2.2. Distribution Agent Reader Thread:-The following performance statistics demonstrate a situation in which there is latency in the replication topology and in which the bottleneck is the Distribution Agent reader thread. This thread queries the distribution database (< Distribution server >..MSdistribution_history.Comments table) for commands to apply at the subscriber
<stats state="1" work="14798" idle="2035">
<reader fetch="14798" wait="193"/>
<writer write="12373" wait="9888"/>
<sincelaststats elapsedtime="424" work="415" cmds="296900" cmdspersec="713.000000">
<reader fetch="415" wait="7"/>
<writer write="377" wait="212"/>
</sincelaststats>
</stats>
The sincelaststats writer wait time (212 seconds) appears high. This is the time that the writer thread waits for the reader thread to supply buffers that the writer thread can apply at the subscriber database. The Distribution Agent reader thread executes the sp_MSget_repl_commands stored procedure.
If you notice high writer wait times in the Distribution Agent performance statistics, you should investigate the performance of the Distribution Agent execution against the distribution server and database. In particular, you should investigate the execution time of the sp_MSget_repl_commands stored procedure.
2.3. Distribution Agent Writer Thread:- The following performance statistics demonstrate a situation in which there is latency in the replication topology and in which the bottleneck is the Distribution Agent reader thread. This thread queries the distribution database (< Distribution server >..MSdistribution_history.Comments table) for commands to apply at the subscriber.
Notes:- The state is 2, and the output is somewhat different from State 1 statistics. State 2 state data indicates that the reader thread had to wait longer than the Distribution Agent's configured -messageinterval value. By default, the -messageinterval value is 60 seconds.

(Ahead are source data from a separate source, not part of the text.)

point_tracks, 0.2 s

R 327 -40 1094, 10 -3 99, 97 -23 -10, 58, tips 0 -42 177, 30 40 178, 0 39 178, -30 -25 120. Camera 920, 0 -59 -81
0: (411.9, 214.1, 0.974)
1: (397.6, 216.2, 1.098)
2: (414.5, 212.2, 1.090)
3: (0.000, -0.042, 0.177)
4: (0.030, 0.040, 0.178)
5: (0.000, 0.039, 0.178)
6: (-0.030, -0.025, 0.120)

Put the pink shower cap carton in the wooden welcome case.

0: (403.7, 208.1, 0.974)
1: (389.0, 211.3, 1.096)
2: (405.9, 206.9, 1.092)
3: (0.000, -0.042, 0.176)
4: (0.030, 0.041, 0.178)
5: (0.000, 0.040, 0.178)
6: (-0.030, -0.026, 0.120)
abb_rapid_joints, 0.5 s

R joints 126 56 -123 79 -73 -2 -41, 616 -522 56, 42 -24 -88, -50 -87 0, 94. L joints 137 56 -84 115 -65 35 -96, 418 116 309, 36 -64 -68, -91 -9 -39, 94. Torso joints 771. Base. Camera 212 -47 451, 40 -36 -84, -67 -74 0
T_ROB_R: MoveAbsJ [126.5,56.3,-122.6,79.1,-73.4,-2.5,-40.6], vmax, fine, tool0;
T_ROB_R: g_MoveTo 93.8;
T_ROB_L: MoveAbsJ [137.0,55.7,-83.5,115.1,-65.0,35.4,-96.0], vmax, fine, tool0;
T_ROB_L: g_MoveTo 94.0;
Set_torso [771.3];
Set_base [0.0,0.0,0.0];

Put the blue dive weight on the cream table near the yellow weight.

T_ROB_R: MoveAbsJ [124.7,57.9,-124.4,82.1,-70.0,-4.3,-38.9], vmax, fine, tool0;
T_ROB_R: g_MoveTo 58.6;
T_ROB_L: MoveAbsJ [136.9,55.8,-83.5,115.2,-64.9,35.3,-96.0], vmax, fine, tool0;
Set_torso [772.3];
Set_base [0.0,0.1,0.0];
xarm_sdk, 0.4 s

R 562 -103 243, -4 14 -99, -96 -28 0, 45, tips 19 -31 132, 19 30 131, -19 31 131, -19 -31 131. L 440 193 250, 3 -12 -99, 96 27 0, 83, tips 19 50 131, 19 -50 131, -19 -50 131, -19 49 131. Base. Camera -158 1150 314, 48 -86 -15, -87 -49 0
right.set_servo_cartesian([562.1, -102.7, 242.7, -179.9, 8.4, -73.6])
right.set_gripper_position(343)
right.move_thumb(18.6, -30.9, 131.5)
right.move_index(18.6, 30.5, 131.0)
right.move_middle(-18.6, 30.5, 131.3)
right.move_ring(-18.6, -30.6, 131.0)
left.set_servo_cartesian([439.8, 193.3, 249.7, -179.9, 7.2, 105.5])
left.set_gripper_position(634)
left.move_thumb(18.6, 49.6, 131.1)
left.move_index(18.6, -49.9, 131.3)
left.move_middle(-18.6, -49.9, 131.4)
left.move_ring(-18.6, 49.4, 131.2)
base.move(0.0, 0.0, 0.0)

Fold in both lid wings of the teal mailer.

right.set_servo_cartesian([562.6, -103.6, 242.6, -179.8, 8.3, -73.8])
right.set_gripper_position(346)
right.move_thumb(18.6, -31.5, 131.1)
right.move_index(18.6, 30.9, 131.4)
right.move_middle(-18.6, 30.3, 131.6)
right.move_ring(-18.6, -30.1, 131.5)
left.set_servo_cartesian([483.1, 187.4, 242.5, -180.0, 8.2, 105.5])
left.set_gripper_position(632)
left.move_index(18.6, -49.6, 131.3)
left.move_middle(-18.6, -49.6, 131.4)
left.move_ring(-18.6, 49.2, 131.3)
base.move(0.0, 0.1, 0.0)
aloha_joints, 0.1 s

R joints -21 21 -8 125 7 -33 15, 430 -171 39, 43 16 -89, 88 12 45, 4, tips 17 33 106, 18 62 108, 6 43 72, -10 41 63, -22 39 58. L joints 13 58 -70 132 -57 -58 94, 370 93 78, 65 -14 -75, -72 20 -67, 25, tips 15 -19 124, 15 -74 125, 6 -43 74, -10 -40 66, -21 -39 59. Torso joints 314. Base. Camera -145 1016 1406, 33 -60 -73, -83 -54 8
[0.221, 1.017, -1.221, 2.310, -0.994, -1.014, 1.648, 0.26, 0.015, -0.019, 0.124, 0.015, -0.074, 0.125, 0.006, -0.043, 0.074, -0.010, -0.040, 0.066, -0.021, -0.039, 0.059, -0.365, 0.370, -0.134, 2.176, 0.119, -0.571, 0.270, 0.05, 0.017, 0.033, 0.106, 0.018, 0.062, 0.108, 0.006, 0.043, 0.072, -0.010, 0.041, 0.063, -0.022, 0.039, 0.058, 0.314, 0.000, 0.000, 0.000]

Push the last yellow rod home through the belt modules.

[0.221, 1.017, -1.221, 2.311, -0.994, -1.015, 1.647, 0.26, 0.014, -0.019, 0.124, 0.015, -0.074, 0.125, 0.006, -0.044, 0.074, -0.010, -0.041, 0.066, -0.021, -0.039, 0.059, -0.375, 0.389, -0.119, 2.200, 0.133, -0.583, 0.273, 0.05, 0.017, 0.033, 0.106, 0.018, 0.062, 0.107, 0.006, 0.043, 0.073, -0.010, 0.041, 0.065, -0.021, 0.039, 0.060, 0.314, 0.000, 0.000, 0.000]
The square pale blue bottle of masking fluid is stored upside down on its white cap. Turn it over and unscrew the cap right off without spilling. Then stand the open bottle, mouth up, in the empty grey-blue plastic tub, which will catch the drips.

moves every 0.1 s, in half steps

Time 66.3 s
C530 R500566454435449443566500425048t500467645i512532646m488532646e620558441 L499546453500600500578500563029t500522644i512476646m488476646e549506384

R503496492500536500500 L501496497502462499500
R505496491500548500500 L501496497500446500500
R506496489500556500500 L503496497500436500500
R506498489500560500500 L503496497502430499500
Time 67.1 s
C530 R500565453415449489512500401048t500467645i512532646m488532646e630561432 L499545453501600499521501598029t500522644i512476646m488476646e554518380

<stats state="2" fetch="48" wait="384" cmds="1028" callstogetreplcmds="321">
<sincelaststats elapsedtime="312" fetch="47" wait="284" cmds="1028" cmdspersec="3.000000"/>
</stats>
If the -messageinterval value is increased, you may again receive State 1 statistics that resemble the following:
<stats state="1" work="1941" idle="0">
<reader fetch="717" wait="1225"/>
<writer write="1941" wait="134"/>
<sincelaststats elapsedtime="764" work="764" cmds="1170730" cmdspersec="1530.000000">
<reader fetch="258" wait="505"/>
<writer write="764" wait="50"/>
</sincelaststats>
</stats>
Note:- The sincelaststats fetch wait time of 505 seconds is very high.
If you notice high reader wait times in the Distribution Agent performance statistics, you should investigate the performance of the Distribution Agent execution against the subscriber server and database. Use the profiler trace tool to investigate the performance of the execution of the replication stored procedures. Usually the stored procedures are named as follows:
- sp_MSupd_<ownertablename>
- sp_MSins_<ownertablename>
- sp_MSdel_<ownertablename>
Additionally, to determine whether the bottleneck is hardware-based or system-based, use the performance monitor to monitor system performance. For example, use the performance monitor to monitor the Physical Disk counters.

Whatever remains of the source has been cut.